Now that we explained how we are getting the secrets, let’s go back to the application and see how the secrets are exposed within it.

The result when done should produce the URL for the test application. While one wouldn’t want to expose their secrets in their application, the demo provides an effective way to visualize the different ways that one can reference secrets from Secrets Manager in ECS.

Let’s open the endpoint and see the result.

We can see that our Fargate task has the secrets exposed exactly how we requested. That wraps up the secrets section. Let’s move on to the task metadata updates.

Task metadata updates:

When running containers in Amazon ECS, there may be instances where the application or monitoring service needs to gather data about the task, or gather statistics around the container itself during runtime. To learn more about what is available from the task metadata endpoint, check out the documentation. With the latest update to the metadata service, tasks running on AWS Fargate for Amazon ECS can now access more detailed network metrics from the container, specifically around bytes transmitted per second (Tx and Rx). In addition, there are now three more fields available from the task metadata: launch type, container ARN, and details about the log driver being used.
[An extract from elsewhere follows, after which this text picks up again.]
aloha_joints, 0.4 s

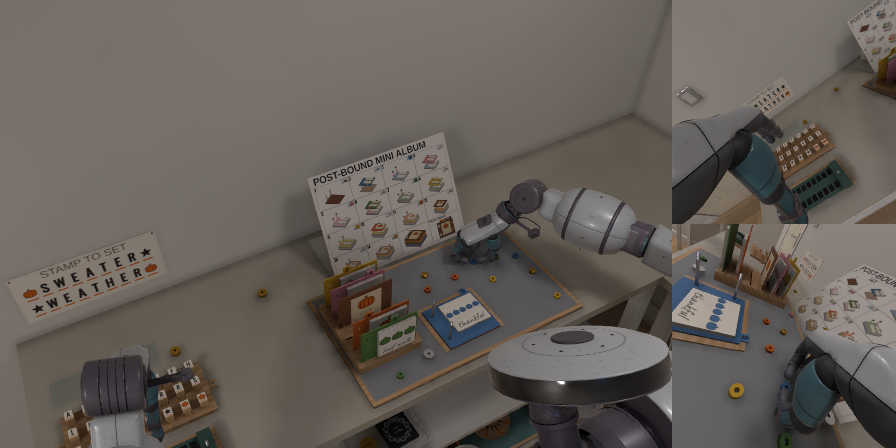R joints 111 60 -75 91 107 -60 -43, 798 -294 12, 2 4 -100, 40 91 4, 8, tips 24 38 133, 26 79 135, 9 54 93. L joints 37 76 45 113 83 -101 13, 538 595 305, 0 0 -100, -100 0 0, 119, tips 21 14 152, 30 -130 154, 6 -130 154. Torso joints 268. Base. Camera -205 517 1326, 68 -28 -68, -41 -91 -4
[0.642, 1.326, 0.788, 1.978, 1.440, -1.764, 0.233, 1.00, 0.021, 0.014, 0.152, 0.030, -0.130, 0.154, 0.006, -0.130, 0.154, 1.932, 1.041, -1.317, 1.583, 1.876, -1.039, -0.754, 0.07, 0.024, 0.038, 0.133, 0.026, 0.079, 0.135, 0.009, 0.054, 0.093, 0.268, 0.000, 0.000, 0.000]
The addition of the transmit and receive network metrics in the metadata endpoint increases visibility into the network performance of your Fargate tasks. In addition to the availability of those metrics via the metadata endpoint, with this latest update, Fargate task level network metrics can be visualized in CloudWatch Container Insights. This means that customers can derive meaningful network metrics from the tasks running in Fargate and take appropriate action as needed. Whether that’s enabling autoscaling on network traffic patterns, or just to better understand traffic patterns for the application, the customer has more visibility into network performance on their tasks running on AWS Fargate.
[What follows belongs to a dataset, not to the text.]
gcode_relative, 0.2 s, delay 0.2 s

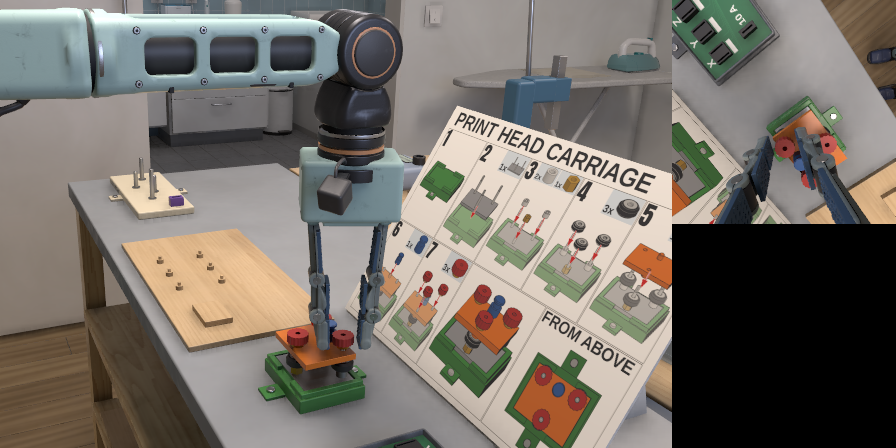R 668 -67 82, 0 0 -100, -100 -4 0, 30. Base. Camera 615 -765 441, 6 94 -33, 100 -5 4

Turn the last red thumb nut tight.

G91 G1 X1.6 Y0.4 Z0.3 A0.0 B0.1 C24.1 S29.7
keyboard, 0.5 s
For our demo application, we call the metadata endpoint which is available to the container as an environment variable and parse through it to visualize the new fields. While this demo application most likely wouldn’t represent a production workload, it gives an example of how to access the data via the metadata endpoint. For example, the network metrics would be great for a sidecar monitoring container, or to run a calculation to determine the result of a healthcheck for the container health.
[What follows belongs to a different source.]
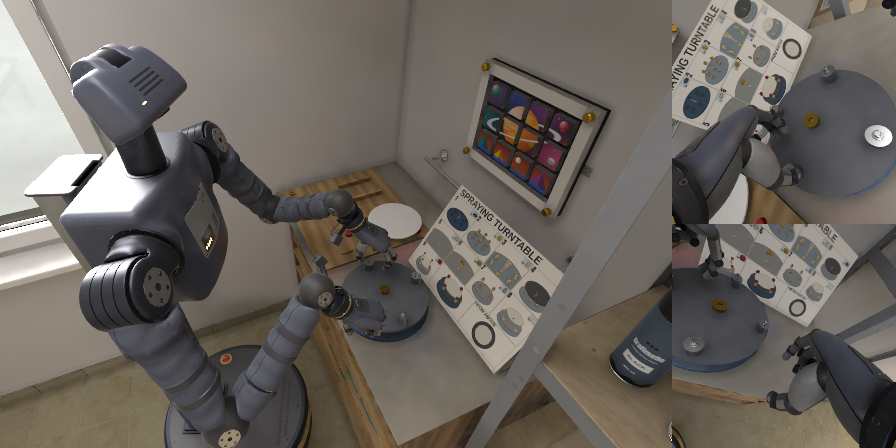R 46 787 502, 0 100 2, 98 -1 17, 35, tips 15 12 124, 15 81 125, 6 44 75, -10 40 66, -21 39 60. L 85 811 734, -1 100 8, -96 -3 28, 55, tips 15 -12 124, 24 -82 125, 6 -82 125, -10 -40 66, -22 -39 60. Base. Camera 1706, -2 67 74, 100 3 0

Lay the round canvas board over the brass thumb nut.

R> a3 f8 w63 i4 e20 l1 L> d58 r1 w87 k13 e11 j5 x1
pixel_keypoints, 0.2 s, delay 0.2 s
Finally, the addition of these network metrics being added into CloudWatch Container Insights gives you more visibility into the health of your containers running on Fargate or EC2-backed ECS tasks. In the image below, we gain the ability to visualize our Fargate services running in our ECS cluster, which now includes the network metrics.

Wrapping up

In this blog post, we demoed and highlighted the newest feature additions to AWS Fargate on Amazon ECS. To get started, this functionality is available to customers using platform version 1.4 for Fargate, or for EC2-backed tasks, update your ECS agent to version 1.43.0 by following the documentation.